Global perspective Human stories

Haiti: UN mission reports more successes in anti-crime offensive

Haiti: UN mission reports more successes in anti-crime offensive

UN helps Haitian police transfer gang leader
Close on the heals of the capture of one of Haiti’s most notorious criminal armed gang leaders, United Nations peacekeepers and Haitian police have reported new successes in their crackdown on violent crime in Port-au-Prince, the capital, dismantling one group, arresting three dozen more suspects and seizing weapons caches.

In one of the latest operations, 32 suspects were arrested in the Linteau 1 and Ti Ayiti quarters of the capital’s Cité Soleil neighbourhood, one of the violence-ridden country’s most dangerous areas, leading to the dismantling of the Blade Nazon and the seizure of arms and ammunition. The operation was launched after UN troops on patrol came under fire.

In a second operation in Ti Ayiti on Wednesday based on a tip-off, another gang member was captured and more weapons seized. The same day, five people were arrested in a sweep in Martissant.

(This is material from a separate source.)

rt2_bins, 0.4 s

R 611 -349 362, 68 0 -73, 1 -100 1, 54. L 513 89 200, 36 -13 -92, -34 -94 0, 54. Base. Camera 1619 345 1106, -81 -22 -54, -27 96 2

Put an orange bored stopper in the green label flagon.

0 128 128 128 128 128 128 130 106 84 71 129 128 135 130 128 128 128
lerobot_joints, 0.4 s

Noting that local tip-offs led to the capture of notorious gang leader Even Jeune, who terrorized Cité Soleil and was for months being pursued by UN and Haitian police, the UN Stabilization Mission in Haiti (MINUSTAH) has appealed to local communities for information on any criminals who may have sought refuge in their region.

“We ask the people of the provinces to be vigilant and to continue to give us information on any person, any act or any behaviour that may be suspect,” UN police spokesman Fred Blaise told a news conference in Port-au-Prince yesterday.

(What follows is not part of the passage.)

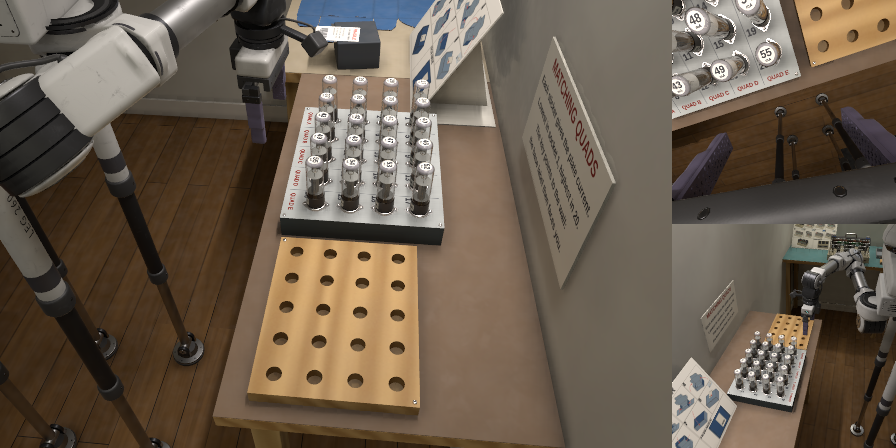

Meanwhile MINUSTAH, set up in 2004 to help re-establish peace in the impoverished Caribbean country after an insurgency forced President Jean-Bertrand Aristide to go into exile, is continuing its humanitarian and social programmes in Cité Soleil in connection with the clean-up of the gangs, organizing children’s sports in Linteau 1, and providing meals, water, first aid and school supplies.